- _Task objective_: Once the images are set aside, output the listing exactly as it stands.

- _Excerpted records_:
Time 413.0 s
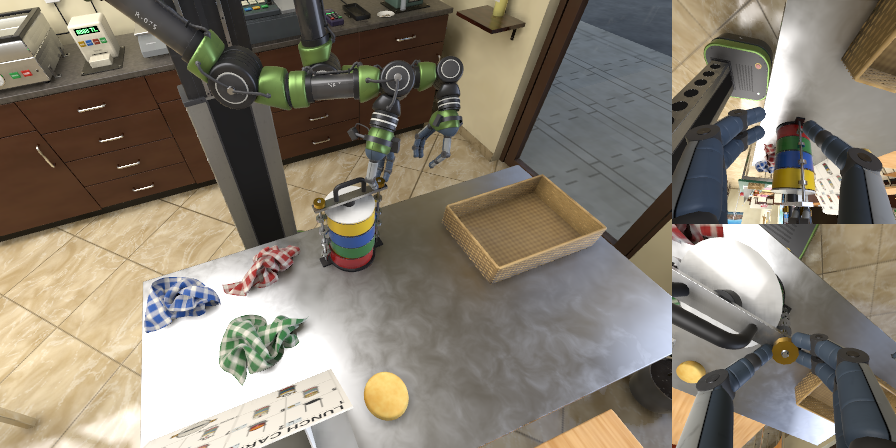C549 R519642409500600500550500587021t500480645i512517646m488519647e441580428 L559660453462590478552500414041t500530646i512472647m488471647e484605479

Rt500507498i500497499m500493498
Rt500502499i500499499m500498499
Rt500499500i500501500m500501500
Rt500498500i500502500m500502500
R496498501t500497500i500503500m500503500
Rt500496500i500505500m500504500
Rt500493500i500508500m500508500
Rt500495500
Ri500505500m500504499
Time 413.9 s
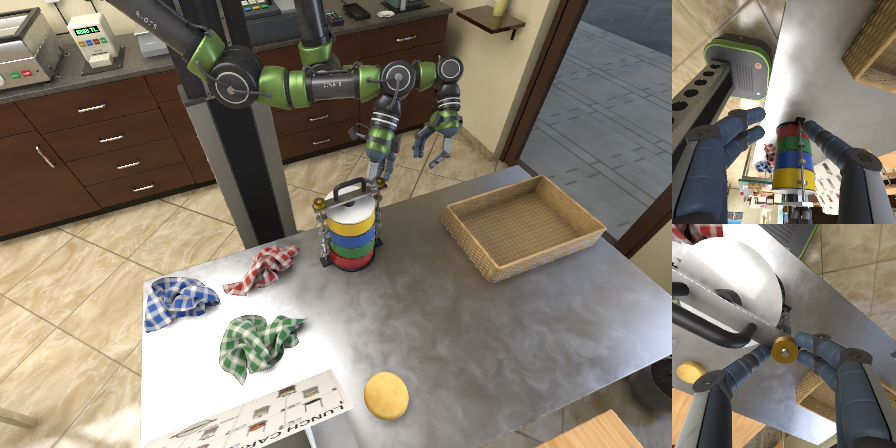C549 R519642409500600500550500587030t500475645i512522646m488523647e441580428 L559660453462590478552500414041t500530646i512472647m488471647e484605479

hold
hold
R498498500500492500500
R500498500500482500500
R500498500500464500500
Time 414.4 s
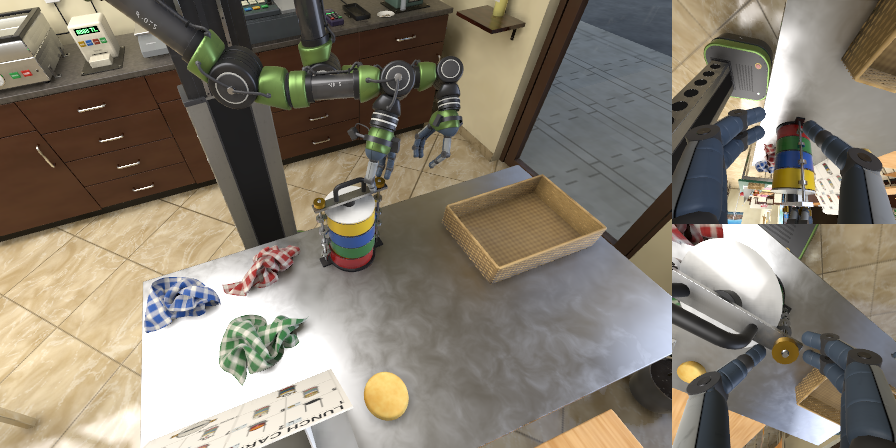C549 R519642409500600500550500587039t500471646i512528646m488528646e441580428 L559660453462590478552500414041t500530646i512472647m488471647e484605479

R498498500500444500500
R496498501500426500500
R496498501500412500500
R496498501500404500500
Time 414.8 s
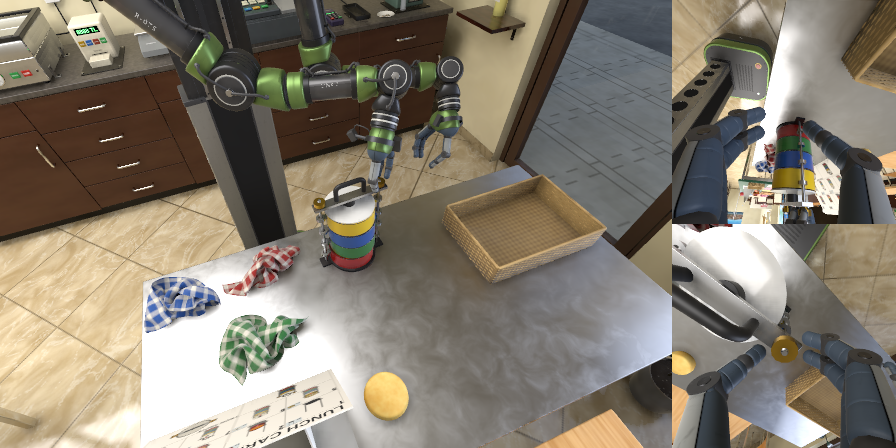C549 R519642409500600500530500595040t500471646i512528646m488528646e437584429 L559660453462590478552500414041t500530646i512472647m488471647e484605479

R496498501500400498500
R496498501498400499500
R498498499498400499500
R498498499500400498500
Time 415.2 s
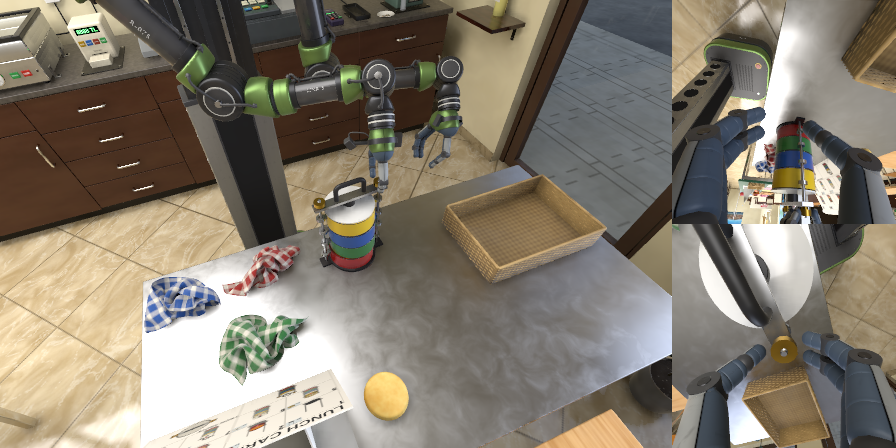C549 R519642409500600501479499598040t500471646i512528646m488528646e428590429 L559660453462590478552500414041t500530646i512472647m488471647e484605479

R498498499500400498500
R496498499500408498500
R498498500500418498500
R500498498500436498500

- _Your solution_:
Time 413.0 s
C549 R519642409500600500550500587021t500480645i512517646m488519647e441580428 L559660453462590478552500414041t500530646i512472647m488471647e484605479

Rt500507498i500497499m500493498
Rt500502499i500499499m500498499
Rt500499500i500501500m500501500
Rt500498500i500502500m500502500
R496498501t500497500i500503500m500503500
Rt500496500i500505500m500504500
Rt500493500i500508500m500508500
Rt500495500
Ri500505500m500504499
Time 413.9 s
C549 R519642409500600500550500587030t500475645i512522646m488523647e441580428 L559660453462590478552500414041t500530646i512472647m488471647e484605479

hold
hold
R498498500500492500500
R500498500500482500500
R500498500500464500500
Time 414.4 s
C549 R519642409500600500550500587039t500471646i512528646m488528646e441580428 L559660453462590478552500414041t500530646i512472647m488471647e484605479

R498498500500444500500
R496498501500426500500
R496498501500412500500
R496498501500404500500
Time 414.8 s
C549 R519642409500600500530500595040t500471646i512528646m488528646e437584429 L559660453462590478552500414041t500530646i512472647m488471647e484605479

R496498501500400498500
R496498501498400499500
R498498499498400499500
R498498499500400498500
Time 415.2 s
C549 R519642409500600501479499598040t500471646i512528646m488528646e428590429 L559660453462590478552500414041t500530646i512472647m488471647e484605479

R498498499500400498500
R496498499500408498500
R498498500500418498500
R500498498500436498500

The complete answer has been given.